Consequences of contamination of the fireplace and chimney

In the presence of the causes listed above, the chimney gradually fails, requiring repair or complete replacement. The most common signs indicating the need for cleaning are an increase in the amount of fuel at a constant intensity of fireplace use and an unpleasant smell. Less commonly, the appearance of smoke in the room when the fireplace is running and extraneous noise.
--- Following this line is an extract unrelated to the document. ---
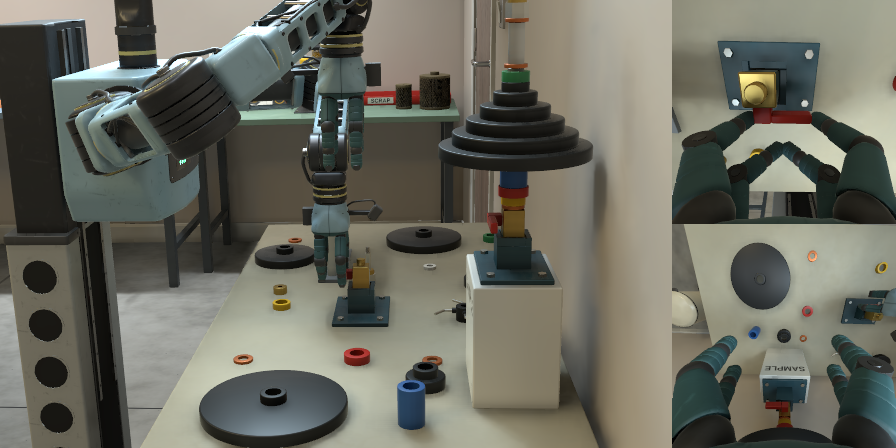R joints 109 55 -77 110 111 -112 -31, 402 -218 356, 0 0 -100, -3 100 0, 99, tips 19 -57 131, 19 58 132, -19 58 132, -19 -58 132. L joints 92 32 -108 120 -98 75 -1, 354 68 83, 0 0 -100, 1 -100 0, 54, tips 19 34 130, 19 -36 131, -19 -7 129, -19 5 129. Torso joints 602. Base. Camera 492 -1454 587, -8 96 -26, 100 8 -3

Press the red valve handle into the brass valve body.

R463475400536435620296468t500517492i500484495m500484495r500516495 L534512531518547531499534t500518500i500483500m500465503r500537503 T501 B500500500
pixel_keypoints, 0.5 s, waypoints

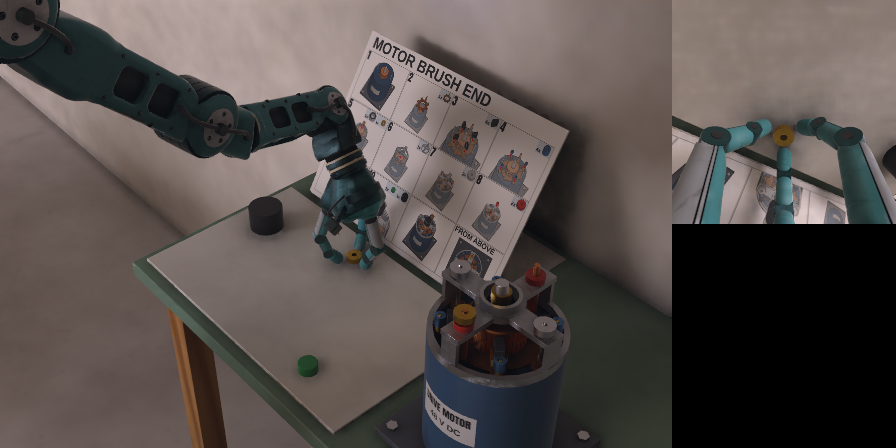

Consequences of contamination:

  • Soot builds up and can ignite, leading to a fire and a dwelling fire;
  • Release of small combustible particles from the chimney which, if released onto the roof, may cause it to catch fire;
  • The draught is impaired. As a result, the chimney and heat generator overheat and fail. Also, hazardous combustible contaminants are formed, provoking other problems in operation;
  • The performance and efficiency of the fireplace as a whole is reduced, and the room is poorly heated;
  • Chimney failure.

Preparing for cleaning

Preparing for cleaning involves some obligatory steps to perform. First of all, it is necessary to cover all pieces of furniture, interior and, if possible, floors in the room with a film, the floor around the fireplace additionally cover with newspapers or paper. Before cleaning, you should wait at least 10 hours to stop the burning and smoldering fuel in the fireplace. For cleaning, prepare in advance a small scoop or spatula with a handy handle for shoveling out the ash, thick gloves for your hands, and thick bags with ties or buckets with lids for disposal of the collected debris. When cleaning a fireplace, first remove ash from the main part of the fireplace structure and outside the wood grate, then you can clean the fireplace and chimney of soot and other elements.